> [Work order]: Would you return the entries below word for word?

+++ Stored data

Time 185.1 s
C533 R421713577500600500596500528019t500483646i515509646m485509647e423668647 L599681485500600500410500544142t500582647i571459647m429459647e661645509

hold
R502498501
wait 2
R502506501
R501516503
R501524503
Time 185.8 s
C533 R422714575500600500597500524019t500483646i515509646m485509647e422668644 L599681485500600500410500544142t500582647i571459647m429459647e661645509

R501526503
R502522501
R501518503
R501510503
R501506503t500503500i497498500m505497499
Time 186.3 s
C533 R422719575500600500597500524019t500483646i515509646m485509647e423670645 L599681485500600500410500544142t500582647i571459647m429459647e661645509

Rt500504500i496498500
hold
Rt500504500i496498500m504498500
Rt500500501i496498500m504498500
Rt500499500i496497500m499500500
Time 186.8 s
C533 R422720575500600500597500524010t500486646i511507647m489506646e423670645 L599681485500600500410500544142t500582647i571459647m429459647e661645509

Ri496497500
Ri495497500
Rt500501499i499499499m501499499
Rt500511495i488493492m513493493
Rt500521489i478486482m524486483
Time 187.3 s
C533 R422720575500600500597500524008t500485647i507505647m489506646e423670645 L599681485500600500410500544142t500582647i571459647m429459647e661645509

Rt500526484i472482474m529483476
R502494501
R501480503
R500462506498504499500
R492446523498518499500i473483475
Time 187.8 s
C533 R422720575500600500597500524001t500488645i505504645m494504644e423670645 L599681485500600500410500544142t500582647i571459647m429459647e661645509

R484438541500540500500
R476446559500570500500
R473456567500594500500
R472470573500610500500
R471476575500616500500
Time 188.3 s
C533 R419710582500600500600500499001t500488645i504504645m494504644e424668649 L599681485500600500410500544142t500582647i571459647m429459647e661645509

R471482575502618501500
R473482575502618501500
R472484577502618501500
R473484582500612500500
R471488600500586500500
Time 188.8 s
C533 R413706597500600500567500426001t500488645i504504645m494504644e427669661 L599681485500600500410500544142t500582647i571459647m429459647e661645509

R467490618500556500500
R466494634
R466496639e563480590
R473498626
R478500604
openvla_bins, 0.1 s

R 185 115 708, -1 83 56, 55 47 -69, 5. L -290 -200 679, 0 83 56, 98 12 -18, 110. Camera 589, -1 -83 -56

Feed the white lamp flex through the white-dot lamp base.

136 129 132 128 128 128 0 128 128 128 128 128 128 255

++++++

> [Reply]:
Time 185.1 s
C533 R421713577500600500596500528019t500483646i515509646m485509647e423668647 L599681485500600500410500544142t500582647i571459647m429459647e661645509

hold
R502498501
wait 2
R502506501
R501516503
R501524503
Time 185.8 s
C533 R422714575500600500597500524019t500483646i515509646m485509647e422668644 L599681485500600500410500544142t500582647i571459647m429459647e661645509

R501526503
R502522501
R501518503
R501510503
R501506503t500503500i497498500m505497499
Time 186.3 s
C533 R422719575500600500597500524019t500483646i515509646m485509647e423670645 L599681485500600500410500544142t500582647i571459647m429459647e661645509

Rt500504500i496498500
hold
Rt500504500i496498500m504498500
Rt500500501i496498500m504498500
Rt500499500i496497500m499500500
Time 186.8 s
C533 R422720575500600500597500524010t500486646i511507647m489506646e423670645 L599681485500600500410500544142t500582647i571459647m429459647e661645509

Ri496497500
Ri495497500
Rt500501499i499499499m501499499
Rt500511495i488493492m513493493
Rt500521489i478486482m524486483
Time 187.3 s
C533 R422720575500600500597500524008t500485647i507505647m489506646e423670645 L599681485500600500410500544142t500582647i571459647m429459647e661645509

Rt500526484i472482474m529483476
R502494501
R501480503
R500462506498504499500
R492446523498518499500i473483475
Time 187.8 s
C533 R422720575500600500597500524001t500488645i505504645m494504644e423670645 L599681485500600500410500544142t500582647i571459647m429459647e661645509

R484438541500540500500
R476446559500570500500
R473456567500594500500
R472470573500610500500
R471476575500616500500
Time 188.3 s
C533 R419710582500600500600500499001t500488645i504504645m494504644e424668649 L599681485500600500410500544142t500582647i571459647m429459647e661645509

R471482575502618501500
R473482575502618501500
R472484577502618501500
R473484582500612500500
R471488600500586500500
Time 188.8 s
C533 R413706597500600500567500426001t500488645i504504645m494504644e427669661 L599681485500600500410500544142t500582647i571459647m429459647e661645509

R467490618500556500500
R466494634
R466496639e563480590
R473498626
R478500604
openvla_bins, 0.1 s

R 185 115 708, -1 83 56, 55 47 -69, 5. L -290 -200 679, 0 83 56, 98 12 -18, 110. Camera 589, -1 -83 -56

Feed the white lamp flex through the white-dot lamp base.

136 129 132 128 128 128 0 128 128 128 128 128 128 255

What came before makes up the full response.